Updated: Oct 7, 2018

As most of you know, we like nothing more than browsing around a Saturday morning market to hunt and gather wonderful organic produce and mingle with like-minded people.

Whenever we do this we meet people with an amazing story and we love to promote these stories and tell of their journeys so we can encourage our whole-food scene to flourish.

We bumped into the lovely James McDonald at Perth City Farm Market

( https://www.perthcityfarm.org.au/markets). We’ve been buying our microgreens from him for a while now and we are hooked.

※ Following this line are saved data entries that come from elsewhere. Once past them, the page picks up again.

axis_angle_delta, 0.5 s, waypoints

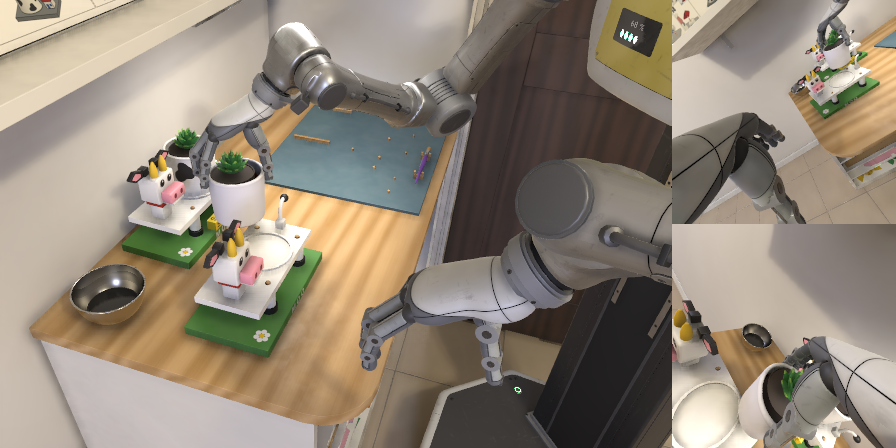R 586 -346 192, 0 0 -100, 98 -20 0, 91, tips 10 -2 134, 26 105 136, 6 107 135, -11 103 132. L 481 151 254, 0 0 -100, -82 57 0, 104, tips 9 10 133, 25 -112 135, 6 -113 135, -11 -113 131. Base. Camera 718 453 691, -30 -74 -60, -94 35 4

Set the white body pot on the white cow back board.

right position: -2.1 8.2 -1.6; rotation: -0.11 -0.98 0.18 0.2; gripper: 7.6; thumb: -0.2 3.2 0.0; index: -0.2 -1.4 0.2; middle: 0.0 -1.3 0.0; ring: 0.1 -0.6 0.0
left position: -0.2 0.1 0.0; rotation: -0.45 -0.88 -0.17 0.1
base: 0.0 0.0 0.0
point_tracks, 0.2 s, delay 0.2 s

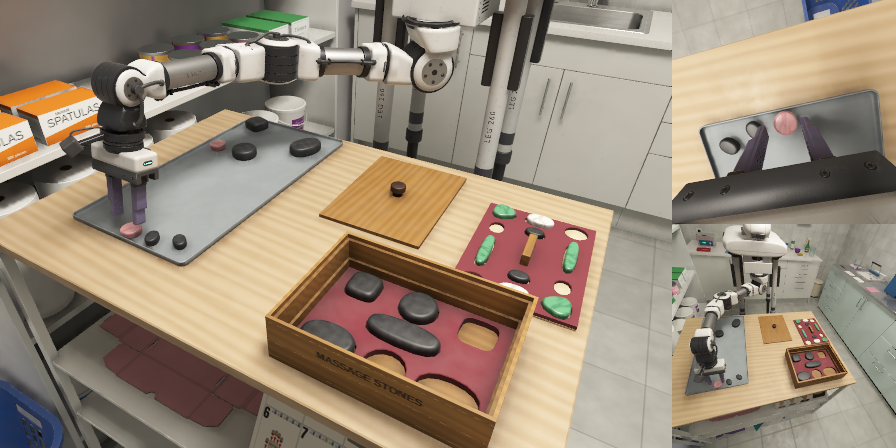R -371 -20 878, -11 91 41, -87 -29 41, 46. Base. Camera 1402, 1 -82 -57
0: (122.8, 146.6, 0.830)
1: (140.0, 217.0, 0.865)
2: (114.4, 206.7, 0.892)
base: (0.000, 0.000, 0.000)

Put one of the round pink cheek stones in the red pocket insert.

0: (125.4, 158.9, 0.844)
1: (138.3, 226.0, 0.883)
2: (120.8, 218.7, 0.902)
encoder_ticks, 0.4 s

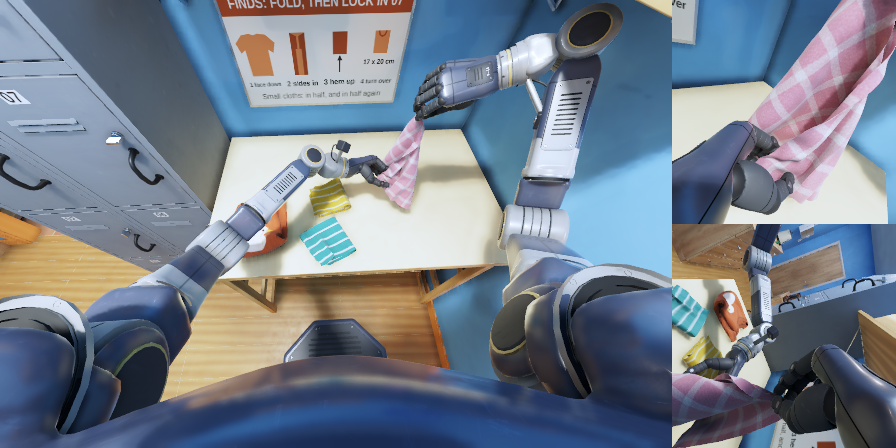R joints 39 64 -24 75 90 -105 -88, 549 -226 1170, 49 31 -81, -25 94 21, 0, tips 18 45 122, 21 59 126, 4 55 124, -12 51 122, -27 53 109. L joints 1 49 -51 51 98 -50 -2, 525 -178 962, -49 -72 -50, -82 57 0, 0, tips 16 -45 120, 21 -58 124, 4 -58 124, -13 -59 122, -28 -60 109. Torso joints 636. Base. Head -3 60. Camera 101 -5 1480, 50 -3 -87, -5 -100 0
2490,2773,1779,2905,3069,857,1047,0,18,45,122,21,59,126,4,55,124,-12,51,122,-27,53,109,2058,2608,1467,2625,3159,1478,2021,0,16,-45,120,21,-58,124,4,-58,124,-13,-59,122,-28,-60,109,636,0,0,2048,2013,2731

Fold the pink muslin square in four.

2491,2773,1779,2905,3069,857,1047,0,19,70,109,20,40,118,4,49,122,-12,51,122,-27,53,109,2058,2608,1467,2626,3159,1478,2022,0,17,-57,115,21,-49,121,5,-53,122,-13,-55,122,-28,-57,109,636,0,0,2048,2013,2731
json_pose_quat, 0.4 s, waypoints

What are microgreens I hear you say?

Microgreens are much more nutrient-dense foods than their fully mature counterparts. This is because they take all of the important vitamins and minerals found in the mature plant and manage to cram them into a much smaller package.

Most vegetables provide a diverse array of nutrients. Swiss chard, for example, is especially high in vitamin K, vitamin A and vitamin C, while beets are loaded with manganese and folate. The microgreen versions of these vegetables boast just as varied a nutrient profile and can help boost your vitamin and mineral intake quickly and easily.

In a study published in the Journal of Agricultural and Food Chemistry, microgreens contained between four to 40 times more nutrients by weight than their fully grown counterparts.

They are easily added to salads and all sorts of meals to add crunch, flavour and a bit of zing.

So we had to know how James had started off producing and selling this wonderful product.

"So James, everyone has a story, tell us yours. How did all this start off?”

I consider myself an entrepreneur, and for as long as I can remember I have wanted to start my own business, and to have an impact in people’s lives. What I’ve considered to be an ‘impact’ has changed dramatically over the years, from trying to invent shoes with detachable rollerblades (turns out someone else had already thought of this) to Giving Greens.

I wasn’t always so socially aware. Like most, I wanted to start a business, make lots of money and have the kind of lifestyle that goes with it. I had started to read and learn about property investing from my early teens and up until my mid twenties that is how I envisaged making my ‘fortune’. Living in Exeter in England, I was very much focusing on this dream while working in a café. It seemed as if I had found a relatively good break, and had an idea that had the potential to make a lot of money through property. I had an investor who wished to invest so things were looking good. The idea was to buy, or rent, large properties to provide housing for vulnerable youth coming out of foster care. The local council paid quite a lot of money to the owners of such a business for each child. So we saw an opportunity to start a business that could help to purchase more properties and build a bit of an empire, so to speak. Although it seemed like we were well-intentioned, unfortunately, it was the money side of things that appealed to us the most. We had no experience, or training in how to best meet the needs of these youth yet we were willing to make the commitment to helping them. To be honest it was dangerous and I think we could have done more harm than good. Suddenly I had this realisation, the things that people are willing to do for money, being quite willing to give the appearance of doing good but for their own financial gain.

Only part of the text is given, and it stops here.